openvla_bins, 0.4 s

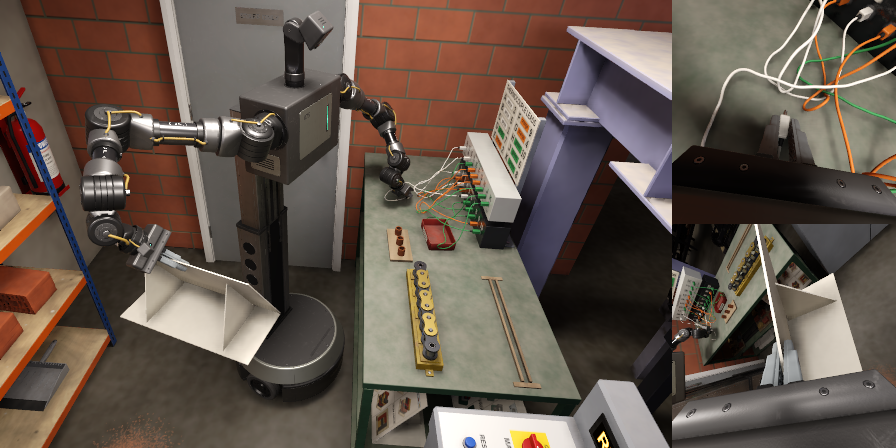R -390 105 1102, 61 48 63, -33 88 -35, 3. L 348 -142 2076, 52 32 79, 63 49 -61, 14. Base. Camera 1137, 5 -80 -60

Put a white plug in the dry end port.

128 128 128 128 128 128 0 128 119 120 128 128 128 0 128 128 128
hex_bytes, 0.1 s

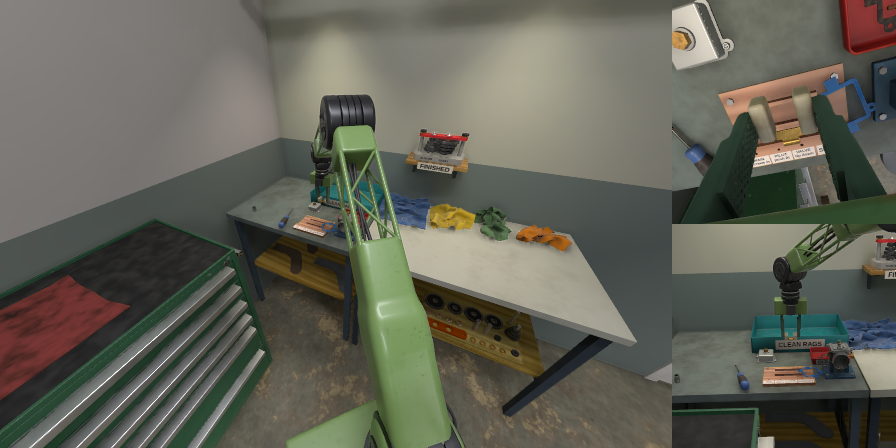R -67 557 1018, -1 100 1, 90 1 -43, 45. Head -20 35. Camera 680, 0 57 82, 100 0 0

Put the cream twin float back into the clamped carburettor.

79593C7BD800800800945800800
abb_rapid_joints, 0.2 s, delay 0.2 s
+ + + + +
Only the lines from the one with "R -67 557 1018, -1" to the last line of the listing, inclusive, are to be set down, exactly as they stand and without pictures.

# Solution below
R -67 557 1018, -1 100 1, 90 1 -43, 45. Head -20 35. Camera 680, 0 57 82, 100 0 0

Put the cream twin float back into the clamped carburettor.

79593C7BD800800800945800800
abb_rapid_joints, 0.2 s, delay 0.2 s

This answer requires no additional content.